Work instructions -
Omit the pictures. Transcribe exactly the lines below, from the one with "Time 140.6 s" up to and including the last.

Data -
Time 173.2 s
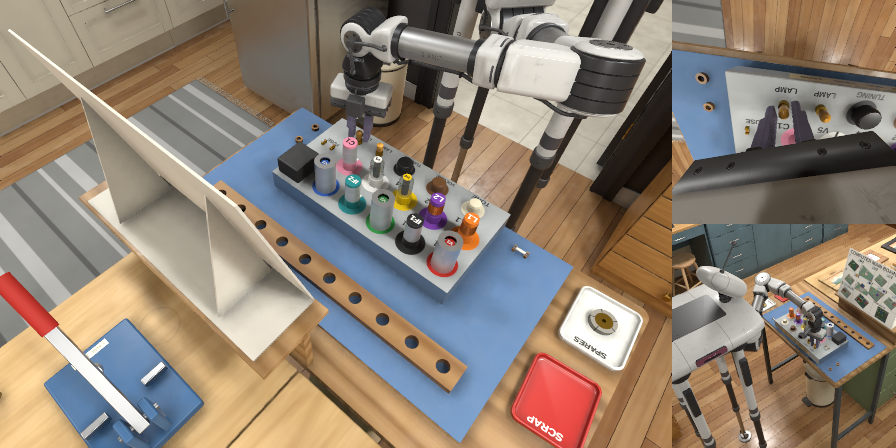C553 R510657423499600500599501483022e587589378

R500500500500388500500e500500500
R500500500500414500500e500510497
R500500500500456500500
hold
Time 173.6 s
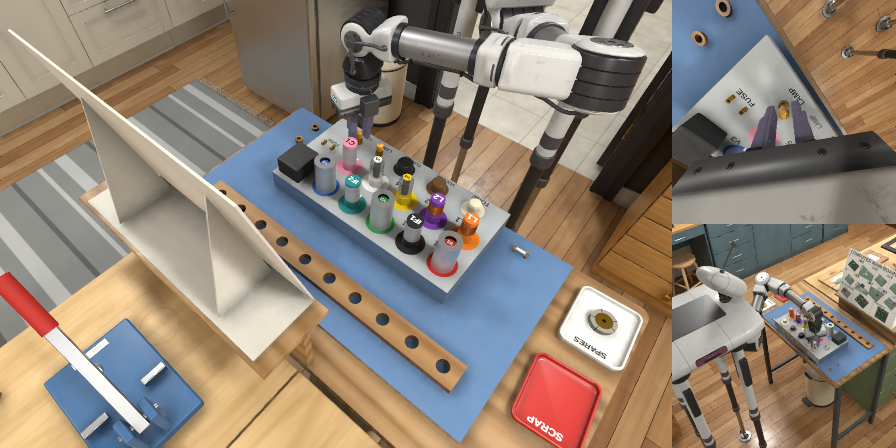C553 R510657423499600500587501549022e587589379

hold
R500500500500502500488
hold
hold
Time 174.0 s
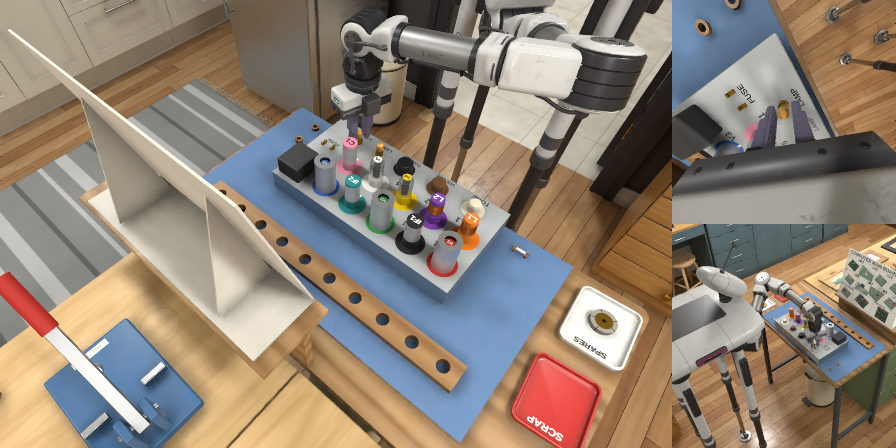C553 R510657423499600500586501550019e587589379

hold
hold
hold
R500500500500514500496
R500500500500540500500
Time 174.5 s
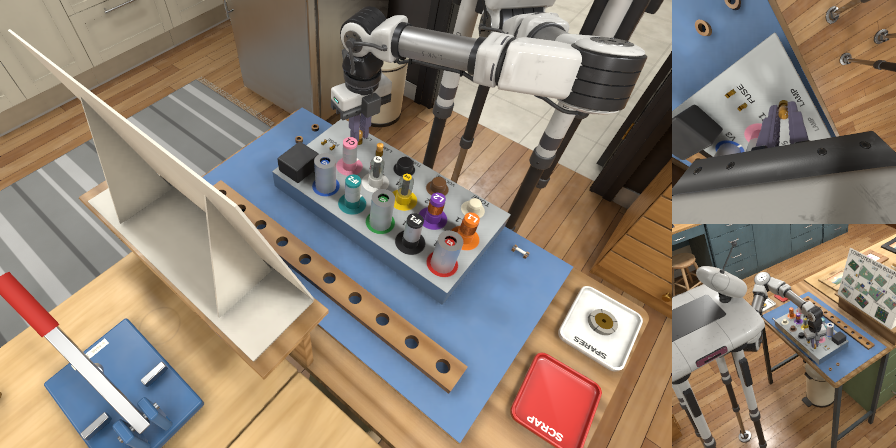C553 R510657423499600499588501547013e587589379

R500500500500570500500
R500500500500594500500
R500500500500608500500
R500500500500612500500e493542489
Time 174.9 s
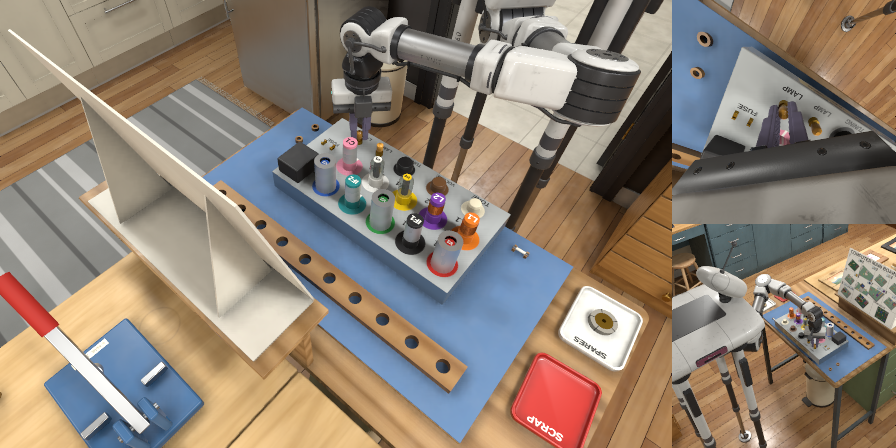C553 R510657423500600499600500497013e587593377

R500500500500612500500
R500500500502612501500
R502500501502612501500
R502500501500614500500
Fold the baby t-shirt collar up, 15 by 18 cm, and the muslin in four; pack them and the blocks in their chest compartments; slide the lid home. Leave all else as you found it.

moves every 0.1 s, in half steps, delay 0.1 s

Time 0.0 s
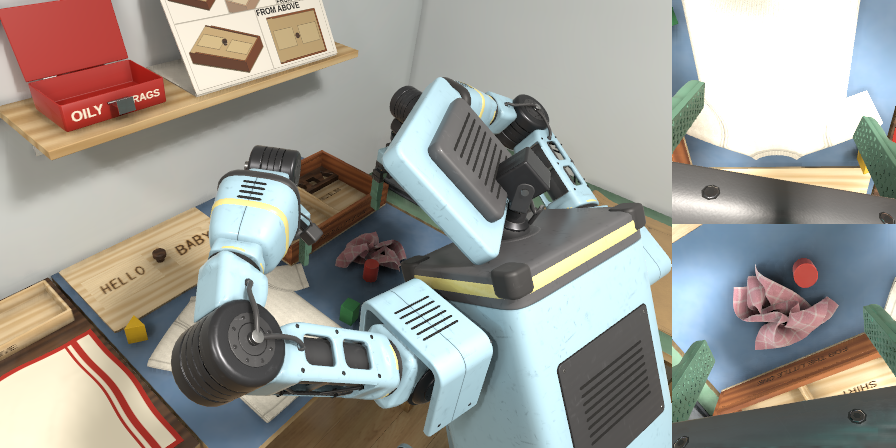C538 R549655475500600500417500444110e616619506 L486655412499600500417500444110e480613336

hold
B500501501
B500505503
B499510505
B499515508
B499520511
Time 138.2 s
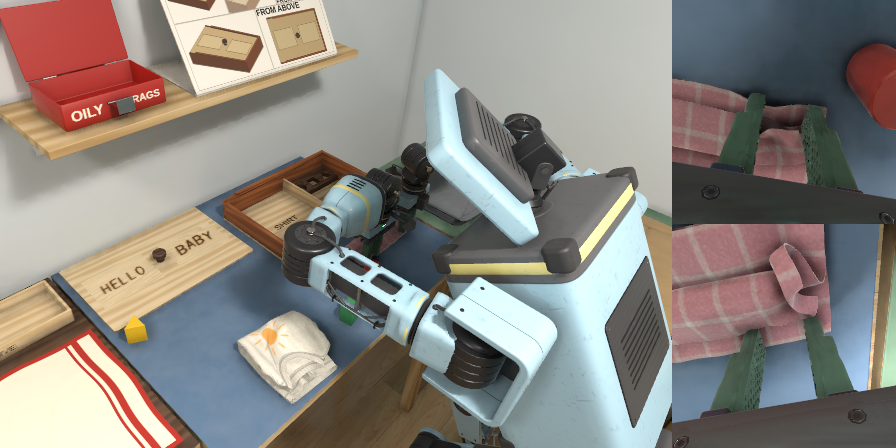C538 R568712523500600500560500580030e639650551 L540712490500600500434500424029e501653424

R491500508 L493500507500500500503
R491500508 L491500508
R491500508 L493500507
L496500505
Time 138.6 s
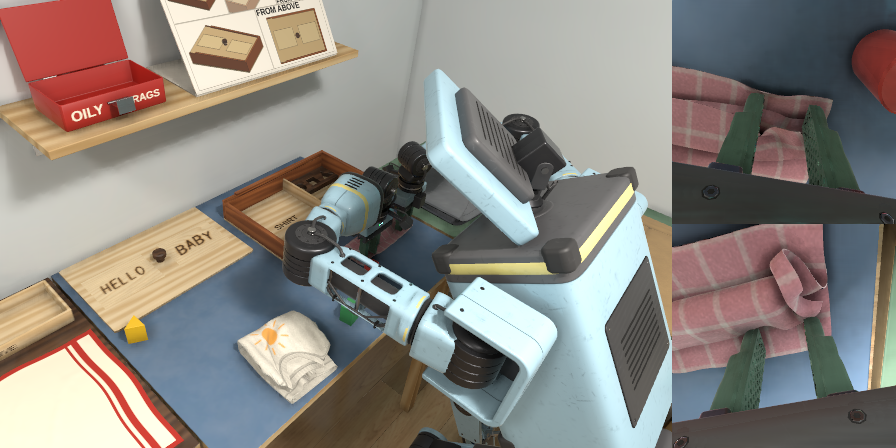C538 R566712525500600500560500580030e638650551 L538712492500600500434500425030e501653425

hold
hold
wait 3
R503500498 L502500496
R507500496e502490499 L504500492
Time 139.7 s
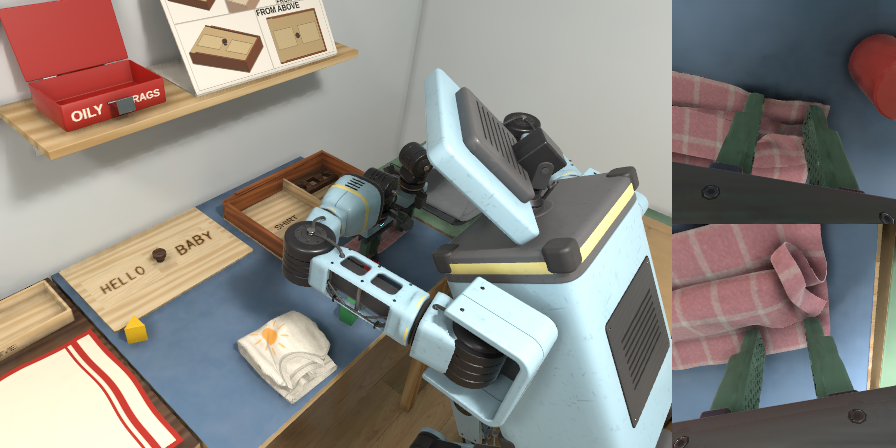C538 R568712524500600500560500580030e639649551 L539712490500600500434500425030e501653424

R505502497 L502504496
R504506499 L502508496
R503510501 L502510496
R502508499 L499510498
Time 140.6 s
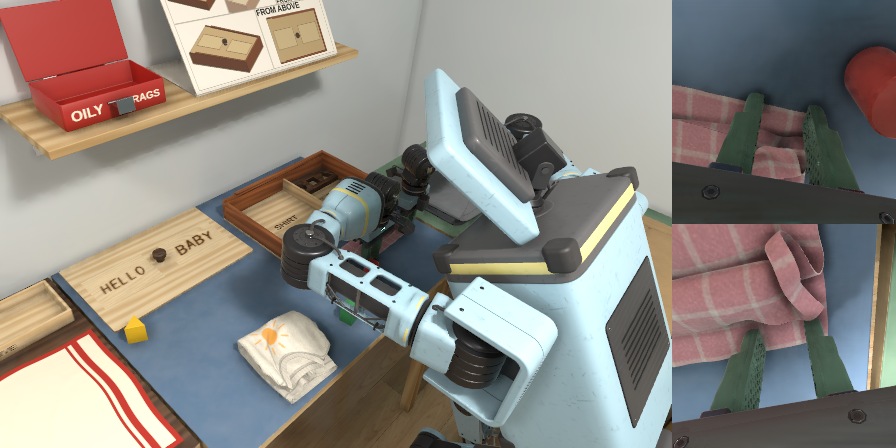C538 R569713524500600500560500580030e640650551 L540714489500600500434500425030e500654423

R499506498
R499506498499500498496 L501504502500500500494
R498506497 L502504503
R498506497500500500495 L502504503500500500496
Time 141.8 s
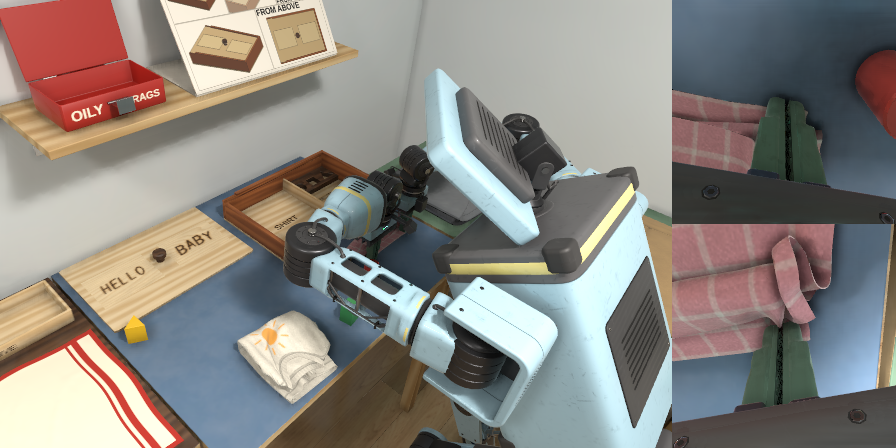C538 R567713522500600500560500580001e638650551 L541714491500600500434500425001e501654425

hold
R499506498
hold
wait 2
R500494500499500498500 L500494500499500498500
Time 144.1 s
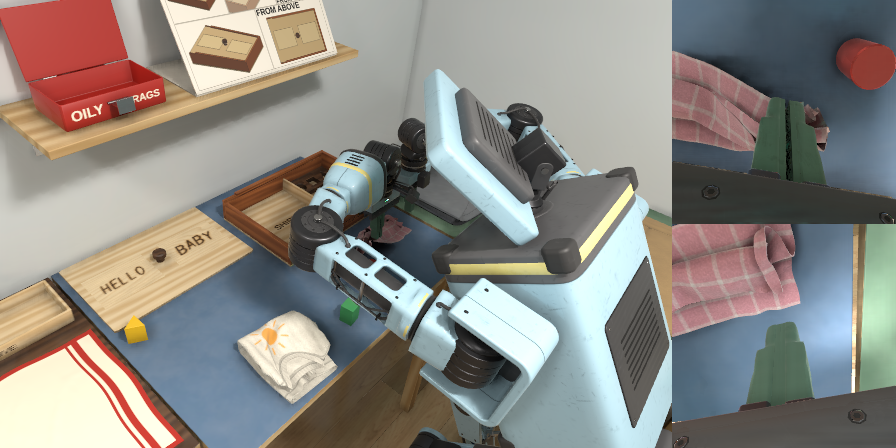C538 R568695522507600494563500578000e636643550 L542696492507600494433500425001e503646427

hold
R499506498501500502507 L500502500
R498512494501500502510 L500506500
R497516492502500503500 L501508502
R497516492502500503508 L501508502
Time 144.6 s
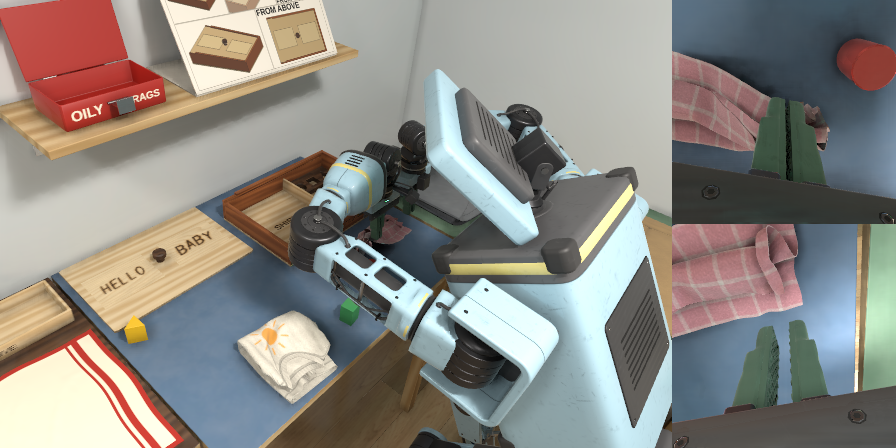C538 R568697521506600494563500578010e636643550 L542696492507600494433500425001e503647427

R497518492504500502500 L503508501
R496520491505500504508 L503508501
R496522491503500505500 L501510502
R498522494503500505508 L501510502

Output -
Time 140.6 s
C538 R569713524500600500560500580030e640650551 L540714489500600500434500425030e500654423

R499506498
R499506498499500498496 L501504502500500500494
R498506497 L502504503
R498506497500500500495 L502504503500500500496
Time 141.8 s
C538 R567713522500600500560500580001e638650551 L541714491500600500434500425001e501654425

hold
R499506498
hold
wait 2
R500494500499500498500 L500494500499500498500
Time 144.1 s
C538 R568695522507600494563500578000e636643550 L542696492507600494433500425001e503646427

hold
R499506498501500502507 L500502500
R498512494501500502510 L500506500
R497516492502500503500 L501508502
R497516492502500503508 L501508502
Time 144.6 s
C538 R568697521506600494563500578010e636643550 L542696492507600494433500425001e503647427

R497518492504500502500 L503508501
R496520491505500504508 L503508501
R496522491503500505500 L501510502
R498522494503500505508 L501510502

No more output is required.